Thanks Jayne, I’m just really feeling it today/tonight hopefully tomorrow will be A better day!! I just keep thinking why me?? What have I done to deserve this?? I’m a good person!! But I guess we all feel like that! The truth is none of us deserve this!! We have just become members of a very exclusive club where only amazing people can join!! Thanks again Lyndsey xxx

Thank you so much Jayne, today actually is a better day!! I had a bit of a meltdown last night and just couldn’t stop crying but I realise now I just need to crack on with it get this next op done and dusted and see what’s next!! Sometimes easier said than done and I know I will still have dark days but we all just have to keep fighting!!

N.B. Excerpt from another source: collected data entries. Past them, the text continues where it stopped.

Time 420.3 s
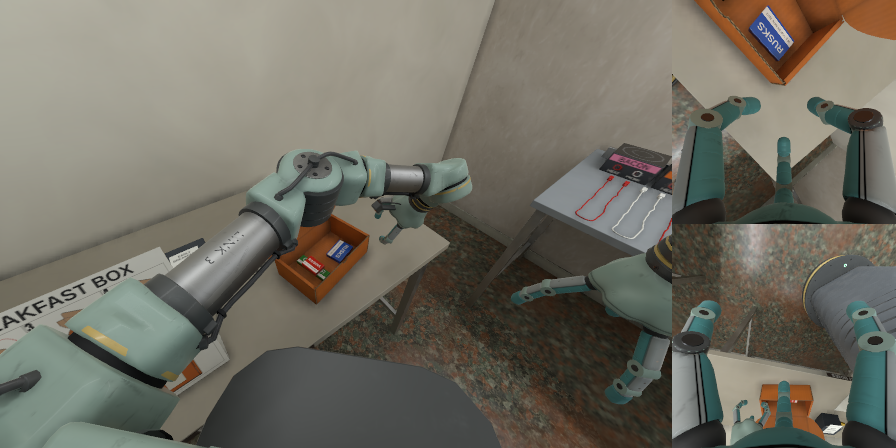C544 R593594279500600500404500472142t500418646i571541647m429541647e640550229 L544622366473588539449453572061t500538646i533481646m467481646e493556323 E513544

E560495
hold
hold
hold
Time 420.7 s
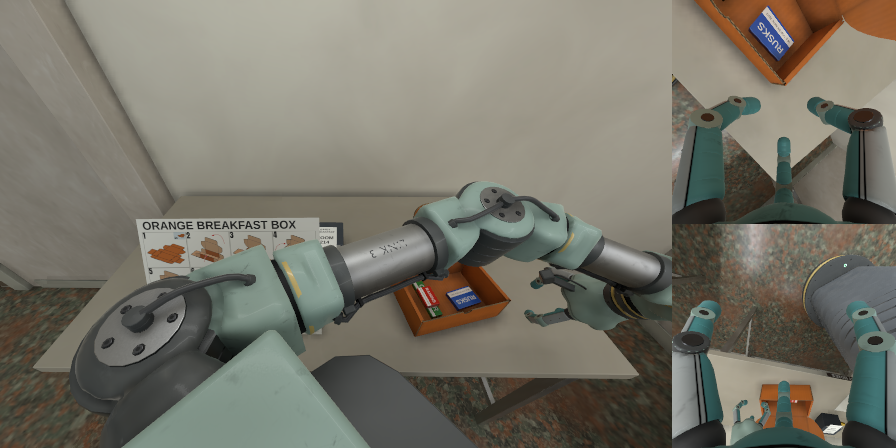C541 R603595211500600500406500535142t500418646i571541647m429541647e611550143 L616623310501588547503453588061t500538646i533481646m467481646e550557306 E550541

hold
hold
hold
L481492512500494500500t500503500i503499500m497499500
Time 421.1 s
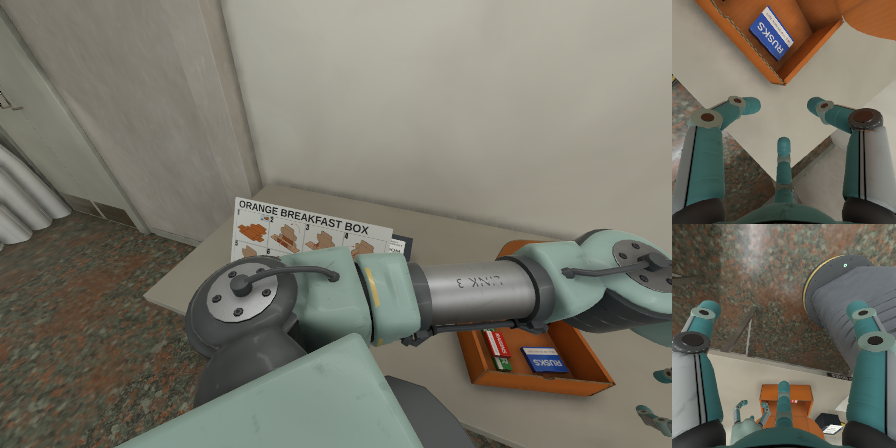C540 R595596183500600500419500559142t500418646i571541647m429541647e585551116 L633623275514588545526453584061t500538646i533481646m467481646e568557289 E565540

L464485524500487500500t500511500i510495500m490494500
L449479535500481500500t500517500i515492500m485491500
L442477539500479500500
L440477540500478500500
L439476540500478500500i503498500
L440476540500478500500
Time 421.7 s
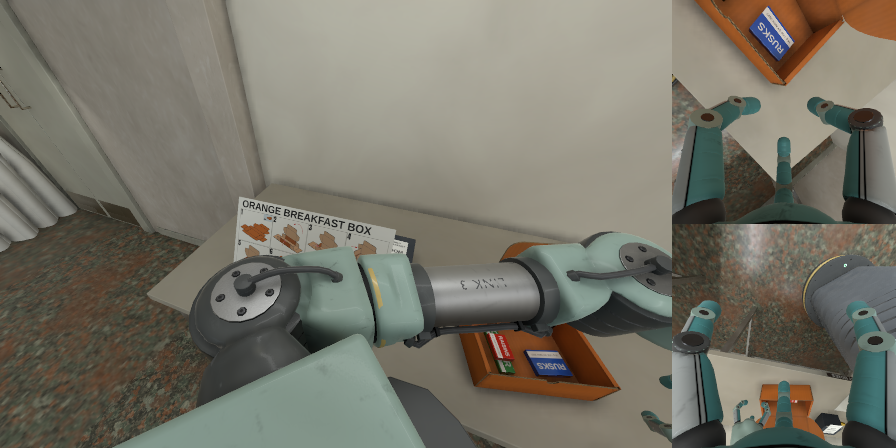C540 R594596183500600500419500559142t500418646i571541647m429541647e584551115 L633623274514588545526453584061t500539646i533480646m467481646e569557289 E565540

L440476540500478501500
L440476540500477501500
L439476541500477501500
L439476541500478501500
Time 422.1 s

Thanks again for the positivity!! It really has helped!!

Much love

Lyndsey xxx

Hi Lyndsey,im 30 and have been diagnosed with grade 3 invasive breast cancer last week…it has spread in my arm and had to have a ct scan yesterday…should know results on monday…i have 2 small children and so scared…:frowning:

Hi Petrusha,

I’m so sorry you have joined our club, I am currently in my hospital bed where I had my second op yesterday (they had to go in a second time to try to get clear margins and also do an axillary lymph node clearance as it has spread to my lymph nodes) my diagnosis is grade 3 invasive ductal carcinoma with high grade DCIS My cancer is triple negative and the tumour they removed on my first op was 47.5mm out of the 2 sentinel nodes they removed 1 was positive so that’s why I have had an ANC this time! I am going home shortly so am very happy about that lol I am in terrible pain under my armpit but that’s to be expected I am going home with my Drain in and need to get it removed at the weekend. Then I will be seen in clinic in 2 weeks to get the results of this op hopefully they will get clear margins this time other wise I will need a mastectomy (which I’m not too bothered about if it needs to go it needs to go!!) next thing will be chemo because I’m triple negative and also have node involvement! And then radiotherpy!! I had a CT scan and full body bone scan last week and was honestly terrified as I had neck problems last year but I am pleased to say I got the all clear from both of those scans although they did see something on my thyroid which I need to have an ultrasound and possible biopsy on fingers crossed it’s nothing. So I think that is my story so far! I know its easier said than done but try not to worry too much (worrying doesn’t help us at all) we need to stay positive, I have really down days but it is getting easier as time goes on! Are you on facebook? If so there is an amazing private group called younger breast cancer network! The girls on there are amazing and so supportive! There is always someone to talk to there anytime of the day or night!

Keep me updated on your journey let me know how the results go on Monday! If you need to talk then I am always here.